If I Need Help asked our friends who have adult children with special needs to share “3 things I wish I knew when my child was first diagnosed that I know now” Todays contribution is from Armando Sandoval of The Autism Society of Texas-El Paso. If I Need Help makes wearable iD and offers a free Caregiver controlled special needs registry for our loved ones who may wander or need assistance in a critical moment.
After much thought and consideration, I believe that there is really only 3 that are important. Who is your child? What are their limits? Don’t forget yourself. Ok, maybe 3 1⁄2. Socialization is important too.
Good news! Your child, no matter what, is still a child. They still have the wonder of curiosity and the desire for satisfaction.
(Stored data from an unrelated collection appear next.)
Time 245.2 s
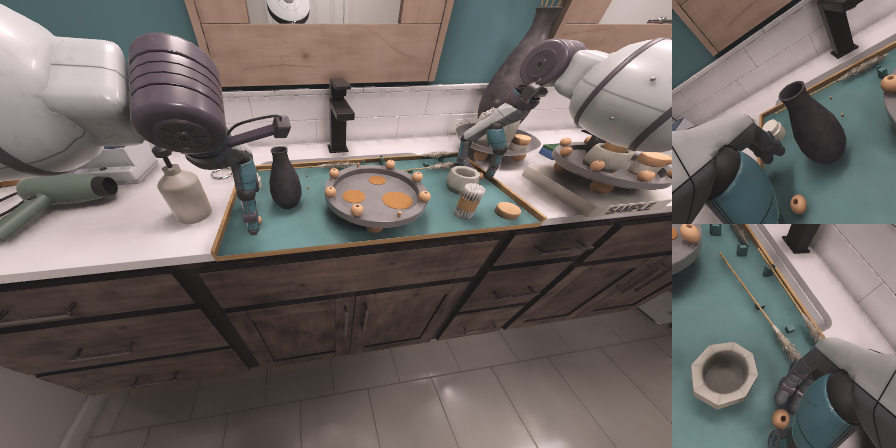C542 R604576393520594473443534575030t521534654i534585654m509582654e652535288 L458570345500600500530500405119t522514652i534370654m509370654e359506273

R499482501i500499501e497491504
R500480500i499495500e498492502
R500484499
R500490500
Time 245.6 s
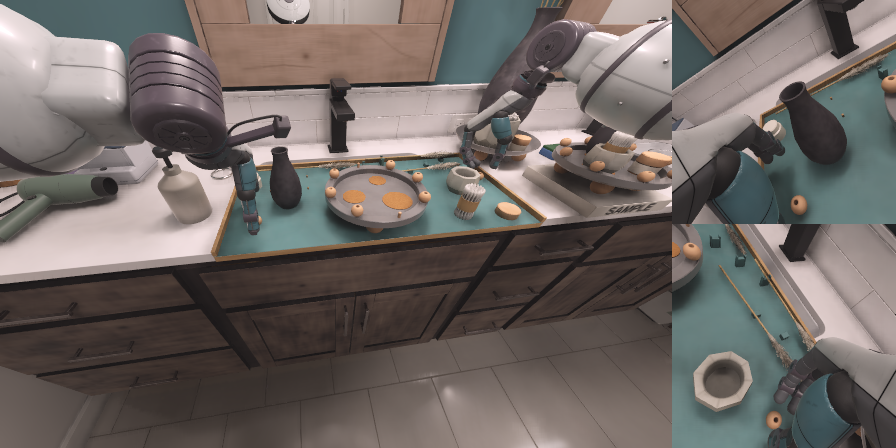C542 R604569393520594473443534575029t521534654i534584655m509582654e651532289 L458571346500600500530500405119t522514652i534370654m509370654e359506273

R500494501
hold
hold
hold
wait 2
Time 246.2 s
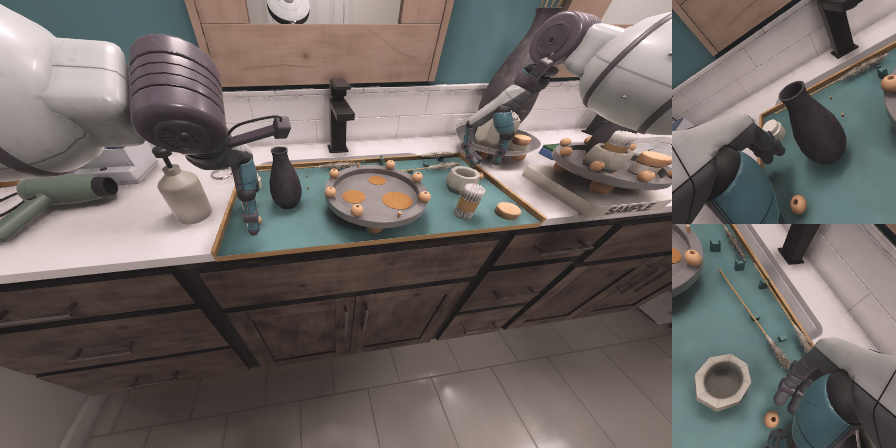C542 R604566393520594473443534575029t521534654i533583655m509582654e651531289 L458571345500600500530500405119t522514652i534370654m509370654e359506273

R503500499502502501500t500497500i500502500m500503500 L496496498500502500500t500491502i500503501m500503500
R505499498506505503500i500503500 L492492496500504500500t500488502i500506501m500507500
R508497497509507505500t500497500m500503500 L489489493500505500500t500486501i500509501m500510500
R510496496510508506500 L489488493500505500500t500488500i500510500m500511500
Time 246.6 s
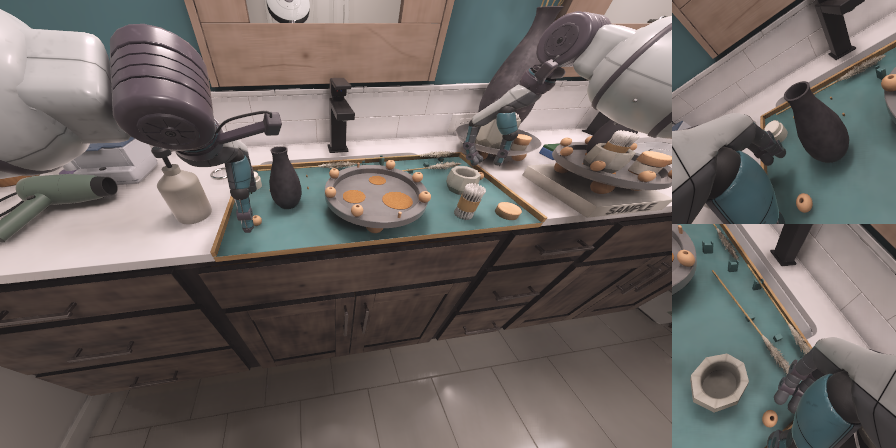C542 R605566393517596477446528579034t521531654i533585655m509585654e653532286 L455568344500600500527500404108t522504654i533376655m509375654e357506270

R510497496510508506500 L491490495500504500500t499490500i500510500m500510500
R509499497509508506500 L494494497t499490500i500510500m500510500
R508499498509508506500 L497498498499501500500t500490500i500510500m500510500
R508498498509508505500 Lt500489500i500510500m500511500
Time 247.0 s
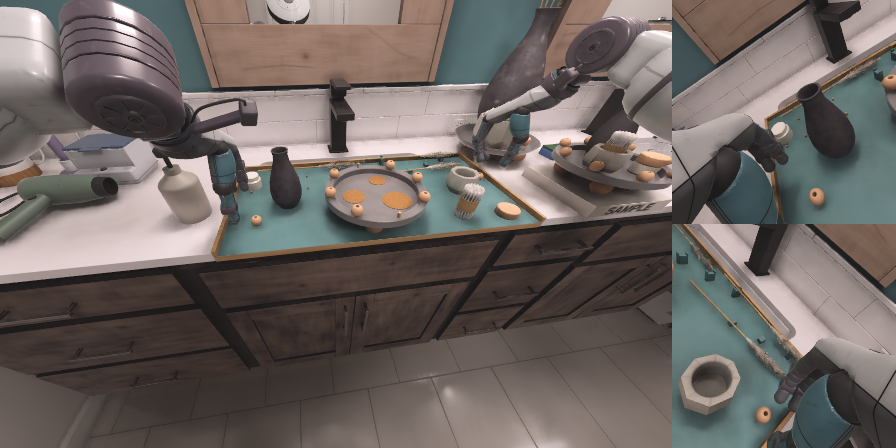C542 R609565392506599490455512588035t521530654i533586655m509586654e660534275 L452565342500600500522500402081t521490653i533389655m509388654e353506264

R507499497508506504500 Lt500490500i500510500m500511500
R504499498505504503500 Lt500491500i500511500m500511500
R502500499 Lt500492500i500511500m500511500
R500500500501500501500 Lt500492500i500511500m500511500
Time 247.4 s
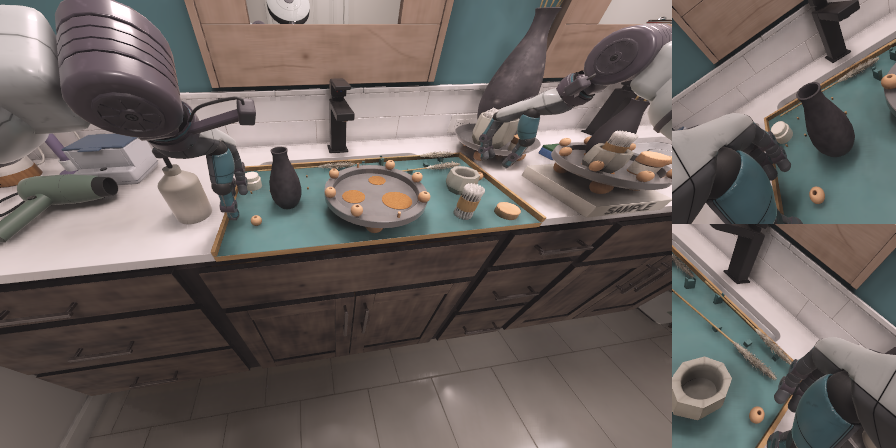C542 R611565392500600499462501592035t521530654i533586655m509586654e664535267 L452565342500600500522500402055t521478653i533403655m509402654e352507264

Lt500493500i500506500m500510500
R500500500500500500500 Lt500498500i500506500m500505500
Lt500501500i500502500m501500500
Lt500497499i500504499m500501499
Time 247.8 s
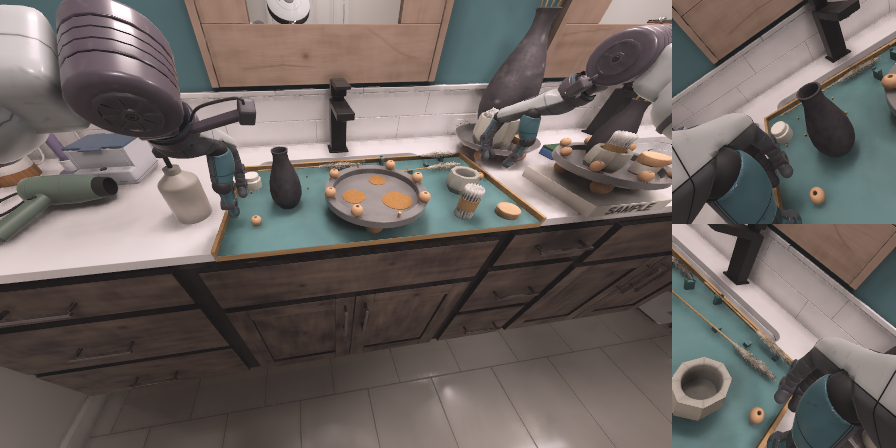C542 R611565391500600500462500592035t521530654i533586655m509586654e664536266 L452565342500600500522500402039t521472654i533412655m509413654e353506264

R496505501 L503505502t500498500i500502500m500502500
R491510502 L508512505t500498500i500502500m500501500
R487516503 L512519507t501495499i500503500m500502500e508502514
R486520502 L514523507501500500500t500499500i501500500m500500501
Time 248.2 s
When my own parents would question my sons’ behavior, why does he do that? I could answer, because he’s a kid. Kids do goofy things. Kids will break stuff, because they are clumsy, curious, destructive… children. They all steal candy, they all pretend not to hear, they all like to eat dessert first. And when they are teenagers, they all get sullen, broody, (selectively) anti-social, and overall unbearable. It’s not fair, after all the autism stuff, you still have to deal with teenagers, but that’s good. This gives you a reason to love your kid and know that not all behavior problems require specialized intervention. Sometimes it requires good old-fashioned parenting that does not always work for parents of typical children either.
A lesson I am constantly having to relearn and one that I see many parents’ are afraid of. Maybe it is our fear of our children failing. As a parent, we don’t give them the option of trying for something and giving them the opportunity to learn from not succeeding. When I am able to let go of my fears, “just to see what will happen,” they constantly surprise me. Not that they succeed or do a task correctly, but that they try and understand, and they try again! The worst phrase, “they won’t understand,” needs to be eradicated. It may be true, but so what? Like any child, character isn’t built by whether they cry for hours after they fail, but whether they try again. So, before anyone asks, yes we have an electric razor. Self-shaving is an important task that is loaded with fear. Why allow a chance for failure on such a painful scale, rather than minimize the risks and still allow your children a measure of success? Outside of anything that can physically harm them, we have no business deciding their limits.
You have to take care of yourself. Everyone knows this and everyone agrees, however follow-up is very poor. You may not feel there is time for it, but your energy and stress levels suffer for it and you lose time. The end result, your kids suffer more.
If there isn’t one available, start one. This may seem ridiculous, if you don’t have time to take care of yourself, how would you have time to commit to a group? The truth is, this ends up giving you time back. Not only do you talk to people who understand what you go through, they can offer suggestions based on their experiences. The first time you hear, “Me too!” it will rejuvenate your soul and your spirit.
Your child is not defined by an Autism diagnosis. Your child’s future is not limited by an Autism diagnosis. Your care should not be held hostage by an Autism diagnosis. You are not alone.